C’è anche Agrigento, con il tempio della Concordia ripreso con un drone, tra le immagini scelte dalla Rai per promuovere la nuova stagione delle fiction che accompagneranno il pubblico a partire dal prossimo autunno. Nel promo in onda in questi giorni su Rai Uno, infatti, compare un’immagine aerea del tempio della Concordia per ricordare che nel palinsesto c’è anche la miniserie “Livatino – Il giudice e i suoi assassini”, una delle produzioni più attese.
Diretta da Michele Placido, racconterà la vicenda umana e professionale del giudice Rosario Livatino, assassinato dalla mafia il 21 settembre 1990 lungo la strada statale 640 mentre si recava al tribunale di Agrigento. La serie, composta da 4 episodi di circa 50 minuti ciascuno, sarà trasmessa in autunno in due serate su Rai Uno e rappresenta uno dei titoli di punta dell’offerta fiction 2026-2027 del servizio pubblico.
Secondo la sinossi ufficiale, la narrazione si sviluppa nell’Agrigentino degli anni Ottanta, dove si intrecciano i destini del giovane magistrato e di un gruppo di stiddari cresciuti nella povertà e attratti dalla criminalità come strumento di riscatto sociale.
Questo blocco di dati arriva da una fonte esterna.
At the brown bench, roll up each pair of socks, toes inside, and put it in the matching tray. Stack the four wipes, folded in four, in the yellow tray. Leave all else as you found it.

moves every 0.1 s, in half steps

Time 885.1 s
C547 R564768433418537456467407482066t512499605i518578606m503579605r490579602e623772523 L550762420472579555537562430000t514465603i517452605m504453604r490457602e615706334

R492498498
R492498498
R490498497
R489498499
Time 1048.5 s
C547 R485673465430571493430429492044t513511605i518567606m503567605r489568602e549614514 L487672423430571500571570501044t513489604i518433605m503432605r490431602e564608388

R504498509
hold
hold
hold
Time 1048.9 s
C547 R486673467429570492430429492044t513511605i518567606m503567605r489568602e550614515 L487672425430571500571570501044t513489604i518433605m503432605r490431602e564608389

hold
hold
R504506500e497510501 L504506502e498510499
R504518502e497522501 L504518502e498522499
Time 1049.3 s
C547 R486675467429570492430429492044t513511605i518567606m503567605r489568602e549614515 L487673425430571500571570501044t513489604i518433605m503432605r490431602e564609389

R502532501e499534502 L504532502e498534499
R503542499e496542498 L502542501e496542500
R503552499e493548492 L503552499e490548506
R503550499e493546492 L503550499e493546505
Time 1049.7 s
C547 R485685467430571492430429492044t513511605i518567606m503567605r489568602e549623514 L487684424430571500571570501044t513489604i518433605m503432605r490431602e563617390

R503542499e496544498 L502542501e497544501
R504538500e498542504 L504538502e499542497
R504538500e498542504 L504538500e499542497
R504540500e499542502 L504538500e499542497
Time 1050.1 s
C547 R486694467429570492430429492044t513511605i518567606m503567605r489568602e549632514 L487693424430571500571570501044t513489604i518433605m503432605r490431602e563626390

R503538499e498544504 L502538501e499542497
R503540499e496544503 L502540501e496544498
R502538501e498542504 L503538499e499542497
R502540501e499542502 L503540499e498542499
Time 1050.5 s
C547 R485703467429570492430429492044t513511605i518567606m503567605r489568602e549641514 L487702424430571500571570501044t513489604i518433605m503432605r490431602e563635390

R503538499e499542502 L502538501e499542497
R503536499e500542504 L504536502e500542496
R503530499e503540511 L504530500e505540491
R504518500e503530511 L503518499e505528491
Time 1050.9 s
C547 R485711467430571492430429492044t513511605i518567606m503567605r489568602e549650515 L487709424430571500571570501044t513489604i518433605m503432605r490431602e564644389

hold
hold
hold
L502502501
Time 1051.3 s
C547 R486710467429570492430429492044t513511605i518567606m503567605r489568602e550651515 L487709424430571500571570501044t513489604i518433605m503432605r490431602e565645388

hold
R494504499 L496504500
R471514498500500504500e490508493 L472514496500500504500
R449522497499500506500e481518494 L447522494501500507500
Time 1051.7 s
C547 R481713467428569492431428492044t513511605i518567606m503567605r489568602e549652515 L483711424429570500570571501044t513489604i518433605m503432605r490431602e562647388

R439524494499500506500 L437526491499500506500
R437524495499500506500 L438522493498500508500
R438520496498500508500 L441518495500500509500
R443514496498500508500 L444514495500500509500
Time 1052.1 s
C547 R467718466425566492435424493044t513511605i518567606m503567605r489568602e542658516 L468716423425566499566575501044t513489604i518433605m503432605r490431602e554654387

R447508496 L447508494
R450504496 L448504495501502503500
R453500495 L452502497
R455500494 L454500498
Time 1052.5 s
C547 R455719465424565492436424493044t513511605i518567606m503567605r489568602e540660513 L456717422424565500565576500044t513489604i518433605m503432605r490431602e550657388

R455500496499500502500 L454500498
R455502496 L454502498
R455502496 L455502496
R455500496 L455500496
Da una parte Livatino, impegnato a colpire il potere mafioso attraverso il sequestro dei patrimoni e degli interessi economici; dall’altra l’ascesa della Stidda fino all’agguato mortale del 21 settembre 1990. La miniserie racconterà così il confronto tra legalità e violenza restituendo il profilo di un magistrato che la Chiesa ha poi proclamato beato, primo giudice nella storia a ricevere questo riconoscimento.
Nel cast figurano Giuseppe De Domenico nel ruolo di Rosario Livatino, Leonardo Maltese, Nino Frassica, Michela De Rossi, Ninni Bruschetta e Brenno Placido. La sceneggiatura porta la firma di Angelo Pasquini, Fidel Signorile e Michele Placido. Si tratta di una produzione Rai Fiction, Goldenart e Rai Com.
La presenza del tempio della Concordia nello spot, seppure per pochi secondi, cristallizza sullo schermo l’immagine della città preannunciando il racconto televisivo di una storia profondamente legata al territorio, quella del “giudice ragazzino” la cui testimonianza di giustizia continua ancora oggi a essere uno dei riferimenti più forti nella lotta alla mafia.